Bettina kniete auf der Erde und sah noch einmal auf den glühenden Haufen von Metall, Glas und Holz.
Ich lebe, dachte sie nur. Ich lebe, Mutter. Ich lebe.
Aber wie werde ich leben.
Es ist das eingetroffen, was nie kommen durfte: Ich bin in Rußland. Ich bin in einem Land, das ich nie betreten durfte. Ich lebe… aber ich habe von dieser Stunde an tot zu sein.
Während die Feuerwehren versuchten, die höllische Glut des Metalls einzudämmen, und während die letzten Krankenwagen über das Feld rasten zum Grusinischen Krankenhaus Nr. I, kroch Bettina ein Stück durch die Maulbeerschonung, erhob sich dann und rannte geduckt, wie ein flüchtendes Wild, in einer kleinen Talsenke davon. Nach hundert Metern blieb sie noch einmal stehen, sah zurück und nahm endgültig Abschied von dem brennenden Wrack, in dem auch das Leben der Stewardeß Bettina Wolter zurückblieb.
Dann wandte sie sich ab und lief, so schnell es ihre zitternden Beine vermochten, der dunklen Wand entgegen, die den Himmel in der Ferne teilte.
Das Gebirge. Der Kaukasus. Die Schluchten und Felsen, aus denen einst die heilige Schuschanik herunterstieg, um in Tiflis den Märtyrertod zu sterben.
Und niemand um das brennende Flugzeug herum bemerkte die schmale Mädchengestalt, die in den weiten Plantagen verschwand. Auch nicht General Oronitse, der rußgeschwärzt noch immer ausharrte und Befehle gab. Auch er sah das Mädchen nicht.
Das war ein Fehler, denn mit dieser Nacht begann ein unruhiges Leben für Fjodor Nikolajewitsch.

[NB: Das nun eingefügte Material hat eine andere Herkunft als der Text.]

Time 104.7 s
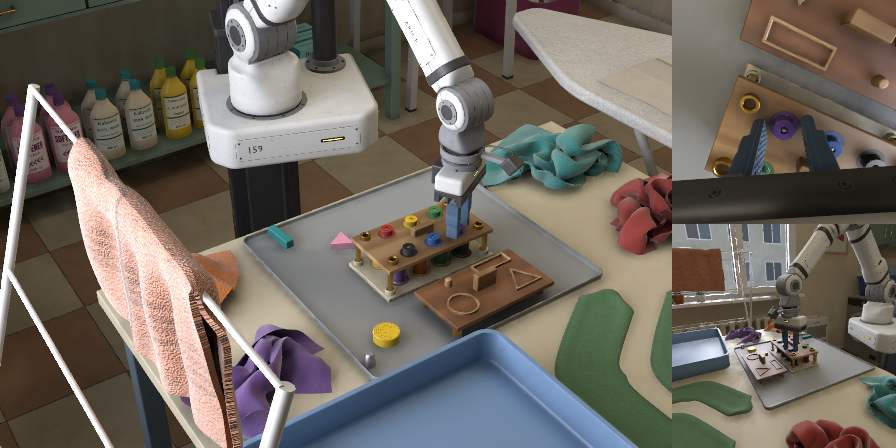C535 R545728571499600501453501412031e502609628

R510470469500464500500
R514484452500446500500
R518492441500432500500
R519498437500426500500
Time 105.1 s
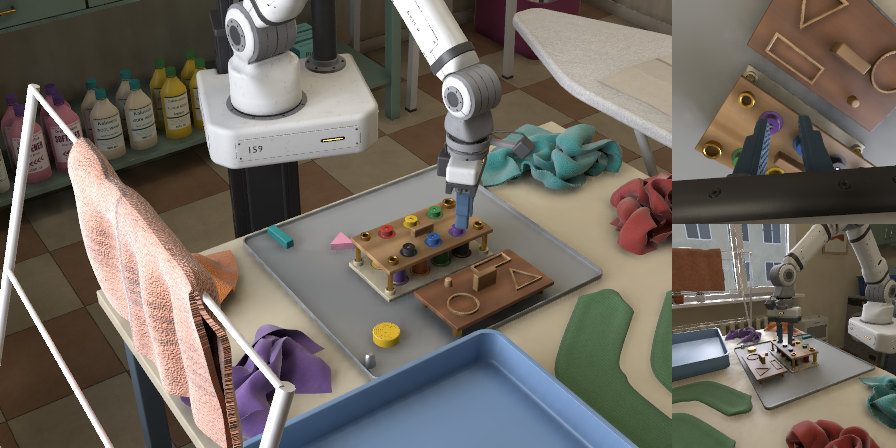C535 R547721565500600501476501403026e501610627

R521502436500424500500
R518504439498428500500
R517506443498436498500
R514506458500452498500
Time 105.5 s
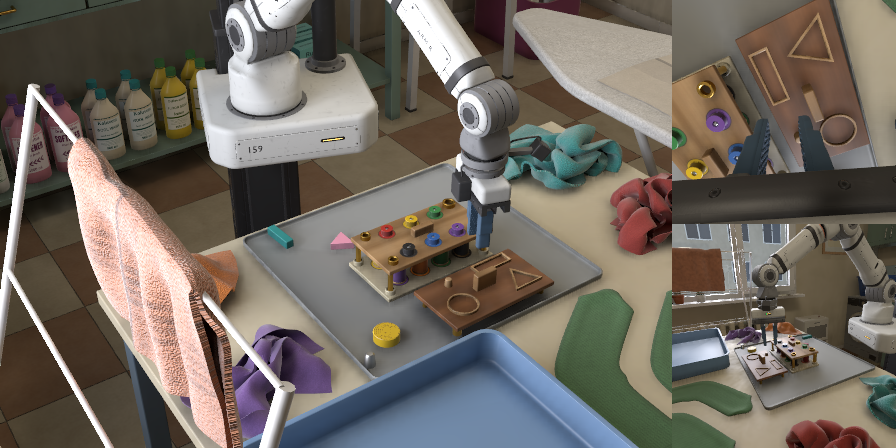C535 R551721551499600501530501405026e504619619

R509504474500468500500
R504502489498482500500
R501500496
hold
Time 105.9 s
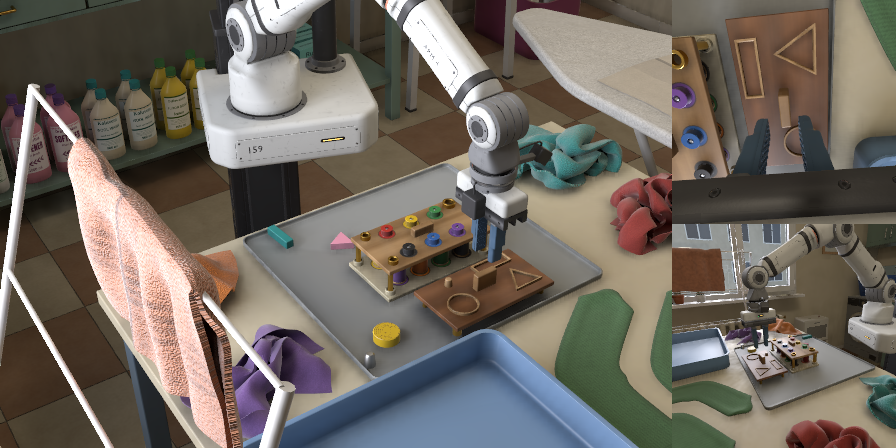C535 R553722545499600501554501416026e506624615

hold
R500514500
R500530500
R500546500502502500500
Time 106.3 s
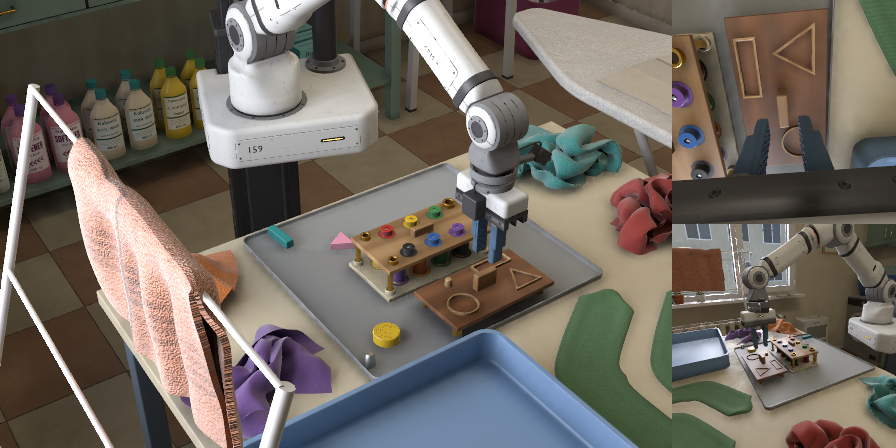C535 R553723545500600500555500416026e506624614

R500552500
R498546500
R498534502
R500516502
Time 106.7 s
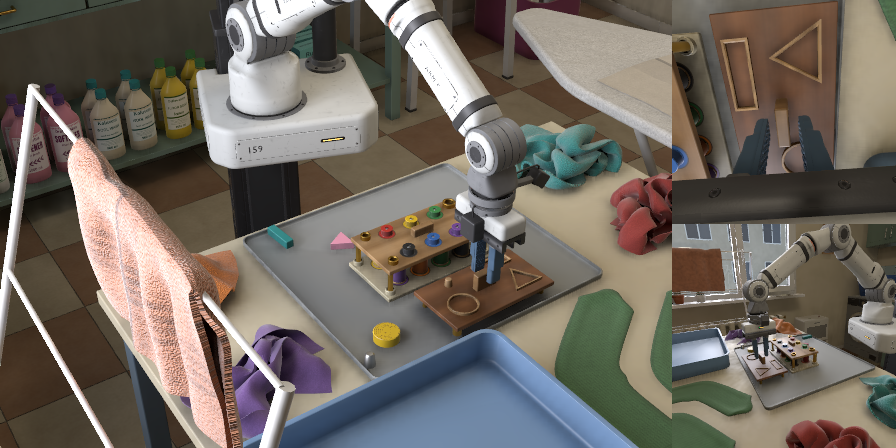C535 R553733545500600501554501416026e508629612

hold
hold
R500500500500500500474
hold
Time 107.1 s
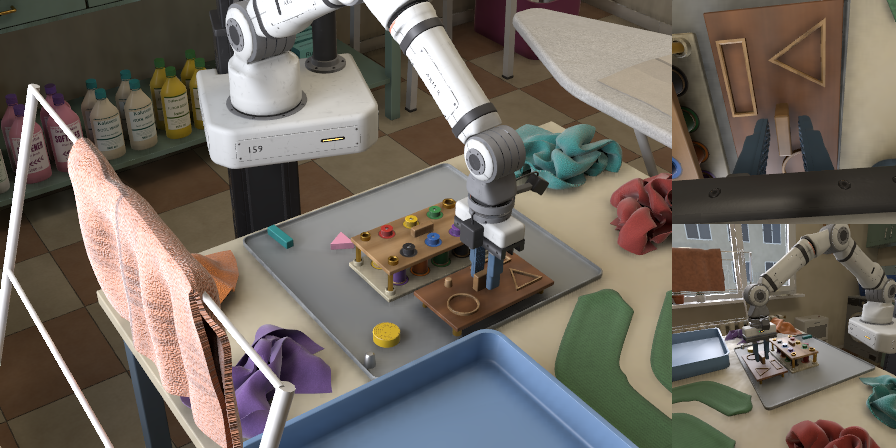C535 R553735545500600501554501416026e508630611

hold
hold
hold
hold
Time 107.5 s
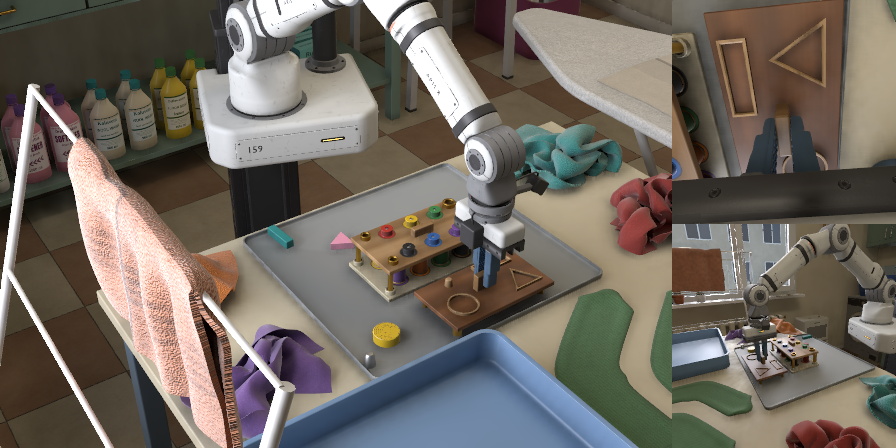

Gegen 10 Uhr vormittags sah man endlich klar.
Die Toten und Verletzten waren vollzählig zusammen. Die Toten — neunzehn Männer und Frauen — lagen im Keller des Grusinischen Krankenhauses Nr. I, im Kühlraum 4, um genau zu sein, und wurden eingefroren, denn nun begann ein langes Verfahren mit Untersuchungen, Identifizierungen, diplomatischen Noten und Überführungen in verlöteten Zinksärgen an die Heimatorte der Toten. Die Verletzten — vierundzwanzig — lagen zwei Stockwerke höher in sauberen weißen Betten, unter Sauerstoffzelten, an Blutplasmaflaschen, zwei sogar an künstlichen Nieren. Professor Klimenti Kus-manowitsch Semlakow, der Chef des Krankenhauses, hatte eine kurze, aber klare Besprechung mit seinen Ärzten gehalten.